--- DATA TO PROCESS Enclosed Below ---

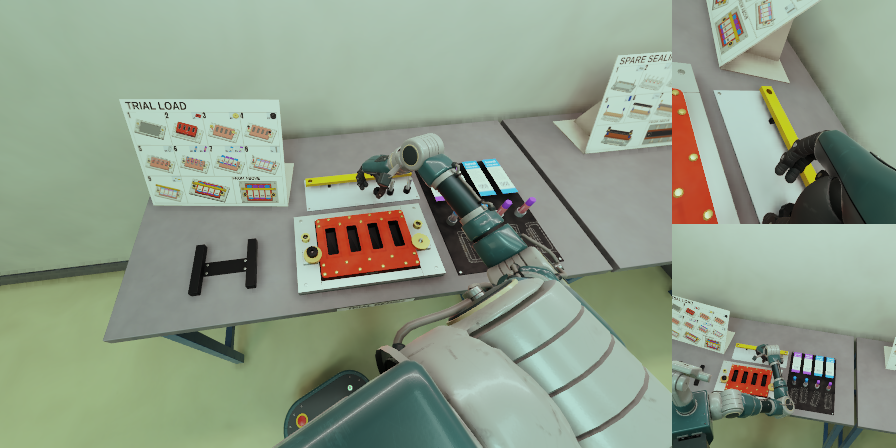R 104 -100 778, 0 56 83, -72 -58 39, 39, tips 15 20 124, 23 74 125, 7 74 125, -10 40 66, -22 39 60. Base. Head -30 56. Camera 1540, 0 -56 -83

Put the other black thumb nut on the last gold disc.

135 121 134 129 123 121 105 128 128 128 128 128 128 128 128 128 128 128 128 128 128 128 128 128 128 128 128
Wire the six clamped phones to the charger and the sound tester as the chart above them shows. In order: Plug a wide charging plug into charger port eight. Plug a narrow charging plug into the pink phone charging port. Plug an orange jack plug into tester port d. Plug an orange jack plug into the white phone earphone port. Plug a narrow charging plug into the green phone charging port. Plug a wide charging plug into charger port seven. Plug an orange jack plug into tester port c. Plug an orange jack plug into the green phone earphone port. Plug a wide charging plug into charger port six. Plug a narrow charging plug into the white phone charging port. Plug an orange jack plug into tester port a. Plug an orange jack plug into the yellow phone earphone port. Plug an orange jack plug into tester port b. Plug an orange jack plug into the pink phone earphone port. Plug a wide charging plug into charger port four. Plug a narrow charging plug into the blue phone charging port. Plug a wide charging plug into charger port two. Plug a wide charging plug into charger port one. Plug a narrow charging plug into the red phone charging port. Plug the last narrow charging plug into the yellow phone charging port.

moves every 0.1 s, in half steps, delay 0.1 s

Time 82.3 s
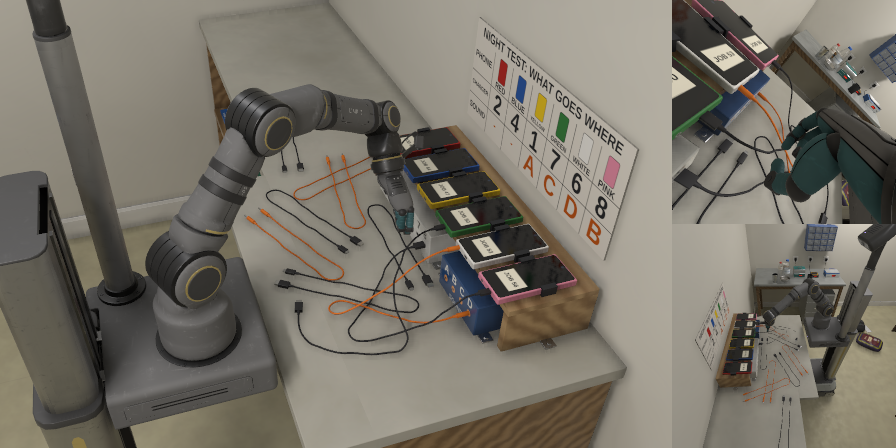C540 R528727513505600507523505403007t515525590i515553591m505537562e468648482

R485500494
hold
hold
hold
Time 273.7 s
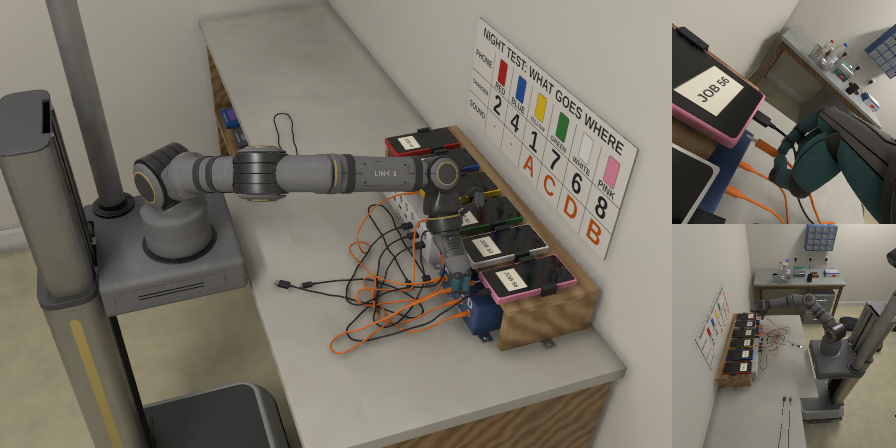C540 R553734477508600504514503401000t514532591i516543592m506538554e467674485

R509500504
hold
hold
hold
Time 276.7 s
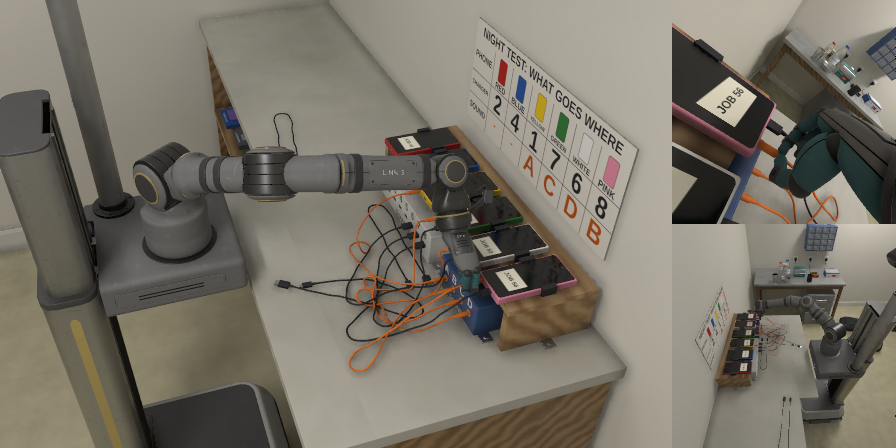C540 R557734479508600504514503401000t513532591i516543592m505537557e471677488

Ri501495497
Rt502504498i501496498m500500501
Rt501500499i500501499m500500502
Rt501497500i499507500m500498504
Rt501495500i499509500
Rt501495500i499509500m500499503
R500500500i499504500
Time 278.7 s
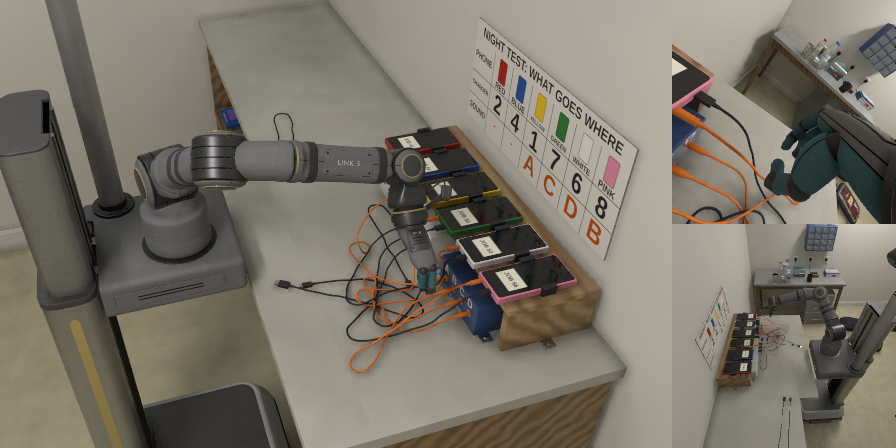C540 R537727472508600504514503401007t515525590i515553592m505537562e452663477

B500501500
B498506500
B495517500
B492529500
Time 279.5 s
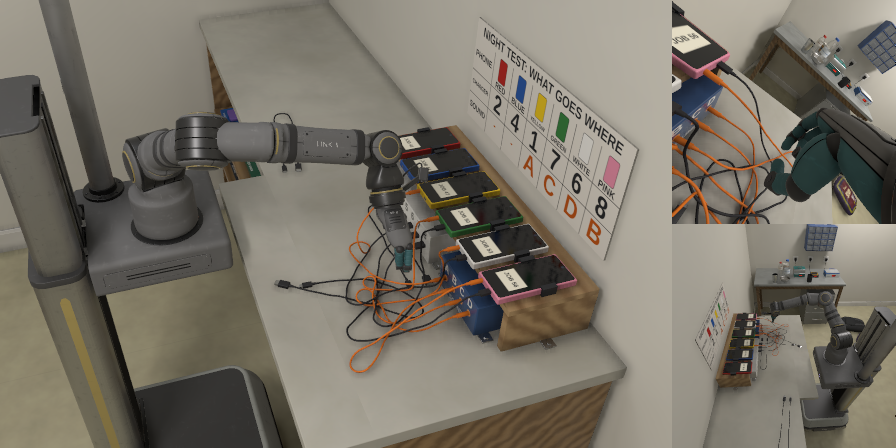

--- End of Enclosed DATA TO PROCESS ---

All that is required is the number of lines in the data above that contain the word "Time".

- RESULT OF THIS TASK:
5